Pour la première fois depuis la Coupe du monde 2006 en Allemagne, des supporters de plusieurs nations se sont vu refuser l’entrée aux États-Unis, alors même qu’ils avaient acheté un billet pour l’événement. Selon Libération, cette situation rappelle les difficultés administratives rencontrées par les fans lors des éditions précédentes du Mondial, où l’obtention d’un billet ne garantissait pas automatiquement un droit d’entrée sur le territoire.
Ce qu'il faut retenir
- Des supporters de plusieurs pays n’ont pas pu entrer aux États-Unis malgré la possession d’un billet pour la Coupe du monde 2026
- Cette situation est comparable à celle de la Coupe du monde 2006 en Allemagne, où l’achat d’un billet ne suffisait pas toujours pour entrer dans le pays hôte
- Les refus d’entrée concernent des voyageurs en provenance de différentes régions du monde, sans précision sur leur nationalité
- Les autorités américaines n’ont pas encore communiqué de chiffres officiels sur le nombre de supporters refoulés
Une première depuis 2006
Les États-Unis, pays hôte de la Coupe du monde 2026, accueillent pour la première fois de leur histoire un Mondial organisé conjointement avec le Canada et le Mexique. Pourtant, cette édition est déjà marquée par des difficultés logistiques pour les supporters étrangers. Selon Libération, des voyageurs en provenance d’Europe, d’Amérique du Sud et d’Asie se sont vu refuser l’accès au territoire américain, malgré la détention d’un billet valide pour les matchs. Cette situation n’avait pas été observée depuis l’édition 2006 en Allemagne, où des cas similaires avaient été signalés.
Les raisons de ces refus restent floues. Les autorités américaines n’ont pas détaillé les critères ayant conduit à ces décisions, mais des sources proches de l’organisation évoquent des problèmes liés aux visas ou aux vérifications de sécurité renforcées. Libération souligne que ces refus concernent des supporters qui avaient pourtant obtenu les documents nécessaires pour voyager aux États-Unis.
Des règles strictes pour les visiteurs étrangers
Les États-Unis appliquent des règles d’entrée particulièrement strictes pour les ressortissants étrangers, notamment depuis les attentats du 11 septembre 2001. Pour assister à la Coupe du monde 2026, les supporters doivent généralement obtenir un visa B-1/B-2, destiné aux voyages touristiques ou professionnels. Cependant, les organisateurs du Mondial avaient promis des facilités pour les fans, avec des visas spécifiques et des procédures simplifiées. Pourtant, certains voyageurs se sont heurtés à des refus à leur arrivée, sans explication claire.

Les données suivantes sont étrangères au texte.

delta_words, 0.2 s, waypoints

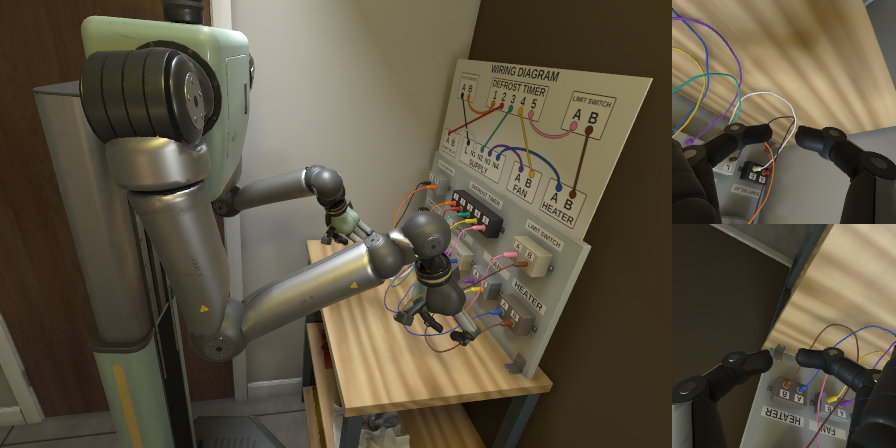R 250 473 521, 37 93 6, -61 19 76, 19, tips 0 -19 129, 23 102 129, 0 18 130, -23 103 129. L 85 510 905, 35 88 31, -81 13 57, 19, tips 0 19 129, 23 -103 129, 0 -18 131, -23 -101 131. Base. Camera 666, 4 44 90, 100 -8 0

Un responsable de la FIFA, interrogé par Libération, a confirmé que des « cas isolés » de refus d’entrée avaient été signalés, mais sans fournir de bilan précis. « Nous travaillons en étroite collaboration avec les autorités américaines pour résoudre ces problèmes », a-t-il déclaré. De son côté, le département d’État américain n’a pas encore réagi publiquement à ces incidents.
Un contexte déjà tendu pour l’organisation du Mondial
La Coupe du monde 2026 est organisée dans trois pays pour la première fois de son histoire, ce qui complique la logistique pour les supporters. Les vols internationaux, les transports locaux et les hébergements sont déjà sous haute tension, avec des prix en forte hausse dans certaines villes hôtes comme New York, Los Angeles ou Toronto. Dans ce contexte, les refus d’entrée ajoutent une couche de difficultés pour les fans, qui doivent désormais anticiper des contrôles supplémentaires.
Certains supporters concernés ont partagé leur expérience sur les réseaux sociaux, décrivant des situations où ils ont été détenus pendant plusieurs heures avant d’être renvoyés dans leur pays d’origine. « On m’a dit que mon visa n’était pas valable pour un séjour touristique, alors que j’avais payé pour un billet de match », a témoigné un fan français, cité par Libération. Ces récits illustrent les défis auxquels font face les organisateurs pour garantir une expérience fluide aux visiteurs étrangers.
Reste à voir si ces problèmes administratifs seront résolus à temps pour les premiers matchs, prévus à partir du 11 juillet 2026. La FIFA a déjà indiqué qu’elle suivait la situation de près, sans pour autant envisager un report ou une modification du calendrier.
Selon Libération, les refus concernent des supporters en provenance d’Europe, d’Amérique du Sud et d’Asie, sans que la liste des pays ne soit officiellement communiquée. Les autorités américaines n’ont pas précisé si ces refus étaient liés à la nationalité des voyageurs.